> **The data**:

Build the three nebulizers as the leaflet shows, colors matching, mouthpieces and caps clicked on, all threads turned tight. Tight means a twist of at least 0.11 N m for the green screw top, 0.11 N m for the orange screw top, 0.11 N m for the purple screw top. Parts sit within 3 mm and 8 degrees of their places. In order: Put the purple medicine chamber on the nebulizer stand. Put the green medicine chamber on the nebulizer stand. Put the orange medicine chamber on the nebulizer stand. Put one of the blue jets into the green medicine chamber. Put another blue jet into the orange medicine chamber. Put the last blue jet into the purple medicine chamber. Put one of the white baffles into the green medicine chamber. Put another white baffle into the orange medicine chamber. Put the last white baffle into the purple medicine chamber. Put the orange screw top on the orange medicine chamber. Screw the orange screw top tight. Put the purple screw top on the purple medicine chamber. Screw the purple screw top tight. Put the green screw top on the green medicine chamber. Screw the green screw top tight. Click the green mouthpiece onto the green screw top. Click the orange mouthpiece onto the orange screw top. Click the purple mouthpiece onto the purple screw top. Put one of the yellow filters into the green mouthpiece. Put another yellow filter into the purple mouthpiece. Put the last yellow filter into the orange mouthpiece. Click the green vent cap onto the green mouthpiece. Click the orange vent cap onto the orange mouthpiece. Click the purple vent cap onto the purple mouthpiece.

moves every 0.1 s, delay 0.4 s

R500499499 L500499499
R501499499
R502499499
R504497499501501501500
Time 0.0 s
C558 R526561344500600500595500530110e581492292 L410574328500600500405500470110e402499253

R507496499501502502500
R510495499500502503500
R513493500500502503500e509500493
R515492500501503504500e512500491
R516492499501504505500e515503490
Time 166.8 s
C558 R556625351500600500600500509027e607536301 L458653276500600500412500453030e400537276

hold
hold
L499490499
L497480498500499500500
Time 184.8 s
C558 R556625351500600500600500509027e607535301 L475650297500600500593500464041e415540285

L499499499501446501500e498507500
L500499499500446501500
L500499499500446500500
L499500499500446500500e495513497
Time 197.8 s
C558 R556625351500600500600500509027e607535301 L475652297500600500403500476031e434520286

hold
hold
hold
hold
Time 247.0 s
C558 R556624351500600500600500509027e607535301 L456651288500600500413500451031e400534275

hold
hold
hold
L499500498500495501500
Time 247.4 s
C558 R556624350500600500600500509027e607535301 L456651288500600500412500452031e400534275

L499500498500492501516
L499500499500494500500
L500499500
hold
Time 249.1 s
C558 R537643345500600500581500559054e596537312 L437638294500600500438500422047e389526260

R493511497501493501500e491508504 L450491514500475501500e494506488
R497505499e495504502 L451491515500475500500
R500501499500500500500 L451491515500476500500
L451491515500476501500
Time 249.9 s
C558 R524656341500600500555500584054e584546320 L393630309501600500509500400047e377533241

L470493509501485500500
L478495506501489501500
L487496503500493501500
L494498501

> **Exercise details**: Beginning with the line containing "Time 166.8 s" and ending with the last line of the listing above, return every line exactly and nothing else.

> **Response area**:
Time 166.8 s
C558 R556625351500600500600500509027e607536301 L458653276500600500412500453030e400537276

hold
hold
L499490499
L497480498500499500500
Time 184.8 s
C558 R556625351500600500600500509027e607535301 L475650297500600500593500464041e415540285

L499499499501446501500e498507500
L500499499500446501500
L500499499500446500500
L499500499500446500500e495513497
Time 197.8 s
C558 R556625351500600500600500509027e607535301 L475652297500600500403500476031e434520286

hold
hold
hold
hold
Time 247.0 s
C558 R556624351500600500600500509027e607535301 L456651288500600500413500451031e400534275

hold
hold
hold
L499500498500495501500
Time 247.4 s
C558 R556624350500600500600500509027e607535301 L456651288500600500412500452031e400534275

L499500498500492501516
L499500499500494500500
L500499500
hold
Time 249.1 s
C558 R537643345500600500581500559054e596537312 L437638294500600500438500422047e389526260

R493511497501493501500e491508504 L450491514500475501500e494506488
R497505499e495504502 L451491515500475500500
R500501499500500500500 L451491515500476500500
L451491515500476501500
Time 249.9 s
C558 R524656341500600500555500584054e584546320 L393630309501600500509500400047e377533241

L470493509501485500500
L478495506501489501500
L487496503500493501500
L494498501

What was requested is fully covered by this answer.